Unfortunately, the NVP requires non-trivial hardware modifications. To checkpoint the entire register file right before power failure, they require not only the NVFFs but also a voltage monitor, checkpoint/controller logic, and additional capacitors for the monitor itself. Even worse, the voltage monitor has stability issues such as excessive leakage or capacitor aging effects leading to reduced capacitance and voltage detection delay with unexpected cold-start glitch. To mitigate the issues, the prior NVP works aggressively increase the voltage threshold of the system wake-up/backup, which is energy-inefficient due to the inability to make forward progress unless such a high voltage is secured to wake up the system.
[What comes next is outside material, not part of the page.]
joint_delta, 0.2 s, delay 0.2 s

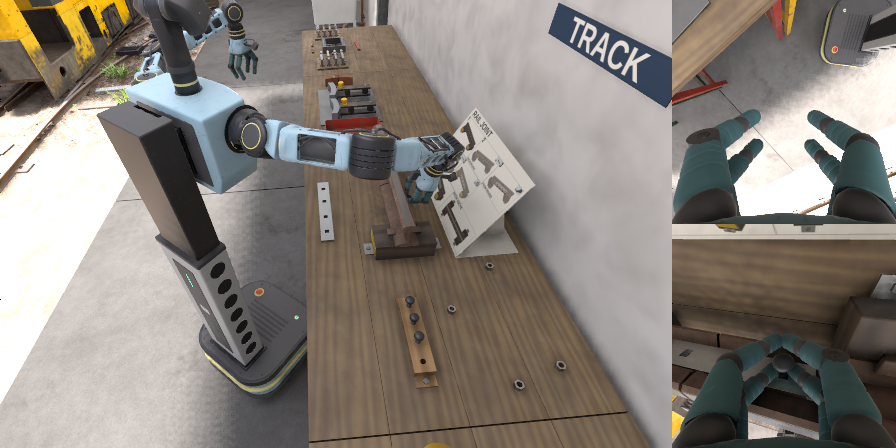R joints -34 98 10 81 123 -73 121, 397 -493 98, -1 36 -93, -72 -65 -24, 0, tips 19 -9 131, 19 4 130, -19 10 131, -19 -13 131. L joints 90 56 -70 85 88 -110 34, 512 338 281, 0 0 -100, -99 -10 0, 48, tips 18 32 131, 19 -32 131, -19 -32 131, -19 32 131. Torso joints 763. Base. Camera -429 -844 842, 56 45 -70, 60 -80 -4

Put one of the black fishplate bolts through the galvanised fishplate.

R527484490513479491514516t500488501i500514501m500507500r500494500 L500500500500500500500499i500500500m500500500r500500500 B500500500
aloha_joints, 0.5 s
With that in mind, we propose CoSpec, an architecture/compiler co-design scheme that can realize low-cost yet performant intermittent computation for commodity in-order processors used in energy harvesting systems. To realize crash consistency without the voltage monitor based checkpointing, CoSpec leverages speculation assuming that power failure would not occur and thus hold all committed stores in a store buffer (SB)—as if they were speculative—in case of mispeculation; we call this power failure speculation. CoSpec compiler first partitions a given program into a series of recoverable regions with the SB size in mind, so that no region overflows the SB during the region execution. When the program control reaches the end of each region, the speculation turns out to be successful; therefore, CoSpec releases all the stores of the region, which have been buffered in the SB, to NVM.

If power failure occurs during the execution of a region, all its stores buffered in the SB disappear because it is volatile. The implication is that such misspeculated stores—left behind power failure—cannot affect any program state in NVM at all. Consequently, the interrupted region can be restarted with consistent program states in the wake of power failure.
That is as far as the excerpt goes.